Detection-of-phishing-websites-from-urls-using-ibm-watson-studio

There are a number of users who purchase products online and make payments through e-banking. There are e-banking websites that ask users to provide sensitive data such as username, password & credit card details, etc., often for malicious reasons. This type of e-banking website is known as a phishing website. Web service is one of the key communications software services for the Internet. Web phishing is one of many security threats to web services on the Internet.

Common threats of web phishing:

Web phishing aims to steal private information, such as usernames, passwords, and credit card details, by way of impersonating a legitimate entity.

It will lead to information disclosure and property damage.

Large organizations may get trapped in different kinds of scams.

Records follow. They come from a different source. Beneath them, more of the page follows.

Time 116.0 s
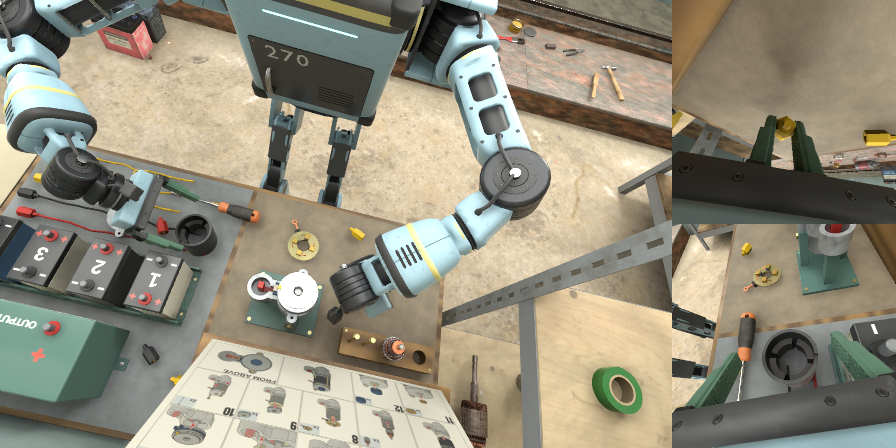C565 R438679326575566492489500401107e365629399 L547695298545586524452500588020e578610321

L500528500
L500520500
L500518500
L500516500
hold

This Guided Project mainly focuses on applying a machine-learning algorithm to detect Phishing websites.

In order to detect and predict e-banking phishing websites, we proposed an intelligent, flexible and effective system that is based on using classification algorithms. We implemented classification algorithms and techniques to extract the phishing datasets criteria to classify their legitimacy. The e-banking phishing website can be detected based on some important characteristics like URL and domain identity, and security and encryption criteria in the final phishing detection rate. Once a user makes a transaction online when he makes payment through an e-banking website our system will use a data mining algorithm to detect whether the e-banking website is a phishing website or not.

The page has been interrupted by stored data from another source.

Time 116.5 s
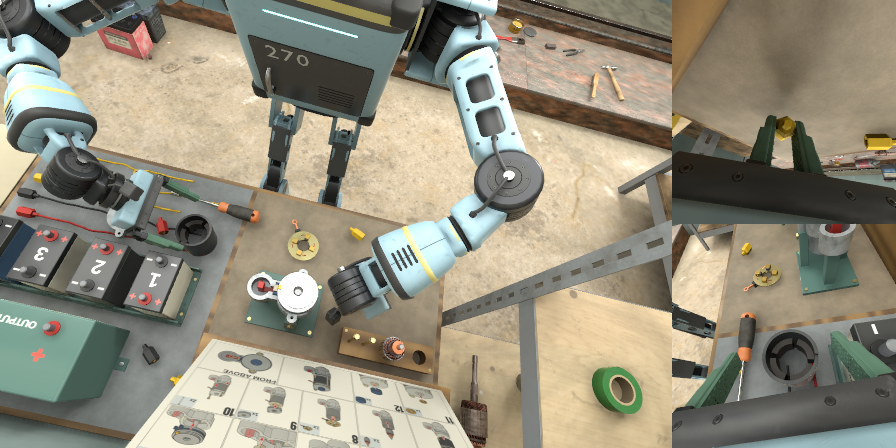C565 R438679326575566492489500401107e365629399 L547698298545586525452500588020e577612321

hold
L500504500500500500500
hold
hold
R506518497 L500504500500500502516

Detecting phishing website using machine learning

Phishing is a type of attack where an attacker tricks the victim to give up sensitive information such as login credentials by disguising as a trustworthy entity. In this application we will try to detect a phishing website using the features that differentiates these domains from the legitimate ones. We will create our own dataset, train and test various machine learning models using Jupyter Notebooks on IBM Watson studio and deploy the best model to be used by the application for detection.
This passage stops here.